Kazuo Ishiguro nació nueve años después de que un avión norteamericano bombardeara su ciudad, Nagasaki. Aquel acontecimiento cambió su vida, pero eso no lo supo hasta más adelante. “Mi madre estaba allí cuando cayó la bomba atómica”, dijo Ishiguro en una entrevista para The Paris Review. “Su casa tembló, y solo cuando llovió se dieron cuenta de la magnitud del daño. El techo comenzó a caer en pedazos, como si un tornado lo hubiera golpeado. Mi madre fue la única herida de su familia, con dos padres y cuatro hermanos, que resultó herida. Un pedazo de las malezas le alcanzó. Ella cuenta que la bomba no era lo que más le asustaba. Lo que realmente le asustaba era un refugio subterráneo situado en la fábrica donde trabajaba. Todos estaban hacinados en la oscuridad y las bombas caían sobre ellos. Pensaban que iban a morir”.

La familia Ishiguro abandonó Japón cuando el pequeño Kazuo tenía cinco años, y el escritor no regresó a sus orígenes hasta 29 años más tarde. Su japonés, como él mismo reconoce, es terrible. Su infancia comenzó a construirse en un pequeño pueblo al sur de Inglaterra, llamado Guilford, y descubrió su vocación literaria tras un curso de escritura creativa cuando era universitario. En aquel entonces su verdadera pasión era la música, y algo de aquello permanecía cuando se llevó las manos a la cabeza y saltó de alegría por la concesión del Nobel en 2016 a la leyenda Bob Dylan.

Ahora es él, que anteponía la guitarra a la pluma, quien recibe el honor y los nueve millones de coronas suecas. “Ha revelado, en novelas de una poderosa fuerza emocional, el abismo que hay bajo nuestro ilusorio sentimiento de confort en el mundo”, ha argumentado la secretaria vitalicia de la Academia Sueca, Sara Daniu, tras anunciar la decisión de los académicos. “Si mezclamos a Jane Austen con Kafka, tenemos como resultado a Kazuo Ishiguro”.

Las obras que marcan su lento camino a la cumbre tienen un punto de soledad y de amargura y de cierto alivio en la distopía. Los académicos señalan Los restos del día como su “obra maestra”, pero es improbable que hayan olvidado Nunca me abandones. Kazuo recuerda que cuando escribió Los restos del día su vida se convirtió en la ficción de la novela. “No hacía otra cosa que escribir desde las 9 de la mañana hasta las 10 y media de la noche, de lunes a sábado”, dijo en una entrevista. “Me tomaba una hora para comer y dos horas para cenar. No se trataba solamente de trabajar más, sino también de alcanzar un estado mental en el cual mi mundo ficcional se volviera para mí más real que el mundo actual“.

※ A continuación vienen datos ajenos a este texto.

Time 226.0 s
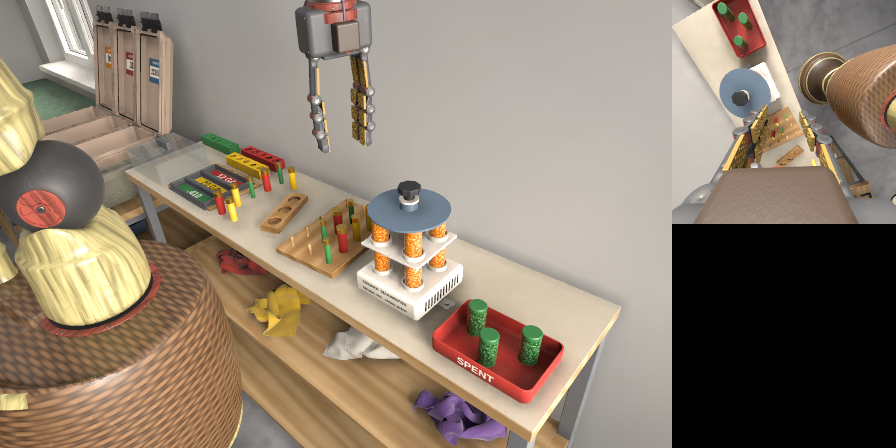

Quien confió en editarlo en España fue Jorge Herralde, editor de Anagrama, que conoce bien su obra y que apunta sin dudar a los compañeros de EFE que este reconocimiento es “tan inesperado como merecido”. “Es un autor magnífico, de trabajo lento”, dice. “Desde el anterior libro hasta El gigante enterrado (2015) han pasado siete años. Me recuerda al caso de Patrick Modiano, que siempre había publicado como en sordina libros excelentes y cuando le dieron el Nobel la secretaria que leyó el fallo dijo que ‘era el triunfo de la gran literatura’. En el caso de Ishiguro eso se redobla”.

Cuenta Herralde que el autor británico está “como al margen de la sociedad literaria”. “Me ha contado su agente que, cuando le han dicho que había ganado el Nobel, ha contestado: ‘¿Qué premio?’”. Su nombre estaba muy lejos de los primeros puestos de las casas de apuestas. “Ishiguro ni se lo imaginaba”. Entonces uno vuelve atrás y piensa en aquel curso de escritura: qué le enseñarían y cuánto existiría.